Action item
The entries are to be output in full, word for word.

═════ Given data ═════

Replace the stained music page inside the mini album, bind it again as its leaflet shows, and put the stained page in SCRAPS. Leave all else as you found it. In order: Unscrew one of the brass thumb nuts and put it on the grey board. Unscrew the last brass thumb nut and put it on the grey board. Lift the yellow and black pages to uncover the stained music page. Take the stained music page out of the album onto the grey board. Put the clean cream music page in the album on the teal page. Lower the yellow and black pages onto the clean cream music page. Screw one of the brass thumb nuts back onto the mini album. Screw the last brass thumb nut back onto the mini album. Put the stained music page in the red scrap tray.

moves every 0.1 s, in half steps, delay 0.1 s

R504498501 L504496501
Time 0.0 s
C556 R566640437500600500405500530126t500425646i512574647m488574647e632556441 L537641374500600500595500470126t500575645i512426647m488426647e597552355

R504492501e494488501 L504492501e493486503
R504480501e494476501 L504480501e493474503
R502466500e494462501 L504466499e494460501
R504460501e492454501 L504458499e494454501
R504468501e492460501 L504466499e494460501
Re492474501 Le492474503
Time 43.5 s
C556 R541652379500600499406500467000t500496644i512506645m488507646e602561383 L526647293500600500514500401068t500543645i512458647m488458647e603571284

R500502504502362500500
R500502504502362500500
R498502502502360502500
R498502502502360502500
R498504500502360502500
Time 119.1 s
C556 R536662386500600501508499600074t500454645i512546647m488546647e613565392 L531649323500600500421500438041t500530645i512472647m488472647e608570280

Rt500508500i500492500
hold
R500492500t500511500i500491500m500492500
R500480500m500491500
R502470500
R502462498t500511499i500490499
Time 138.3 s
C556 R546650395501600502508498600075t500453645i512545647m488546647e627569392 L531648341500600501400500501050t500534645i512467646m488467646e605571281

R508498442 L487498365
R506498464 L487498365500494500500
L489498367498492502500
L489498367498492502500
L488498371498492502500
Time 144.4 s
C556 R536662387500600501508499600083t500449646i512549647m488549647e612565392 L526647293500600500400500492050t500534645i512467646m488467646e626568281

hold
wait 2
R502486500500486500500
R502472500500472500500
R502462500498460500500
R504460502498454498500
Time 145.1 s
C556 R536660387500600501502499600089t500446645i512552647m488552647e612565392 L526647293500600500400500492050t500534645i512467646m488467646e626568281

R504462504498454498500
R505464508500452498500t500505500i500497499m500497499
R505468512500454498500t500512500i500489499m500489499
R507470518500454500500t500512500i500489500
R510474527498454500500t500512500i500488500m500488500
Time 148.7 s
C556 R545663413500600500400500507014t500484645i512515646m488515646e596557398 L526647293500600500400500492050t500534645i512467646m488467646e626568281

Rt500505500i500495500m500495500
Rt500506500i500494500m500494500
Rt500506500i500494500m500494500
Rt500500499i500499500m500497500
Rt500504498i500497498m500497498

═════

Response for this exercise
Replace the stained music page inside the mini album, bind it again as its leaflet shows, and put the stained page in SCRAPS. Leave all else as you found it. In order: Unscrew one of the brass thumb nuts and put it on the grey board. Unscrew the last brass thumb nut and put it on the grey board. Lift the yellow and black pages to uncover the stained music page. Take the stained music page out of the album onto the grey board. Put the clean cream music page in the album on the teal page. Lower the yellow and black pages onto the clean cream music page. Screw one of the brass thumb nuts back onto the mini album. Screw the last brass thumb nut back onto the mini album. Put the stained music page in the red scrap tray.

moves every 0.1 s, in half steps, delay 0.1 s

R504498501 L504496501
Time 0.0 s
C556 R566640437500600500405500530126t500425646i512574647m488574647e632556441 L537641374500600500595500470126t500575645i512426647m488426647e597552355

R504492501e494488501 L504492501e493486503
R504480501e494476501 L504480501e493474503
R502466500e494462501 L504466499e494460501
R504460501e492454501 L504458499e494454501
R504468501e492460501 L504466499e494460501
Re492474501 Le492474503
Time 43.5 s
C556 R541652379500600499406500467000t500496644i512506645m488507646e602561383 L526647293500600500514500401068t500543645i512458647m488458647e603571284

R500502504502362500500
R500502504502362500500
R498502502502360502500
R498502502502360502500
R498504500502360502500
Time 119.1 s
C556 R536662386500600501508499600074t500454645i512546647m488546647e613565392 L531649323500600500421500438041t500530645i512472647m488472647e608570280

Rt500508500i500492500
hold
R500492500t500511500i500491500m500492500
R500480500m500491500
R502470500
R502462498t500511499i500490499
Time 138.3 s
C556 R546650395501600502508498600075t500453645i512545647m488546647e627569392 L531648341500600501400500501050t500534645i512467646m488467646e605571281

R508498442 L487498365
R506498464 L487498365500494500500
L489498367498492502500
L489498367498492502500
L488498371498492502500
Time 144.4 s
C556 R536662387500600501508499600083t500449646i512549647m488549647e612565392 L526647293500600500400500492050t500534645i512467646m488467646e626568281

hold
wait 2
R502486500500486500500
R502472500500472500500
R502462500498460500500
R504460502498454498500
Time 145.1 s
C556 R536660387500600501502499600089t500446645i512552647m488552647e612565392 L526647293500600500400500492050t500534645i512467646m488467646e626568281

R504462504498454498500
R505464508500452498500t500505500i500497499m500497499
R505468512500454498500t500512500i500489499m500489499
R507470518500454500500t500512500i500489500
R510474527498454500500t500512500i500488500m500488500
Time 148.7 s
C556 R545663413500600500400500507014t500484645i512515646m488515646e596557398 L526647293500600500400500492050t500534645i512467646m488467646e626568281

Rt500505500i500495500m500495500
Rt500506500i500494500m500494500
Rt500506500i500494500m500494500
Rt500500499i500499500m500497500
Rt500504498i500497498m500497498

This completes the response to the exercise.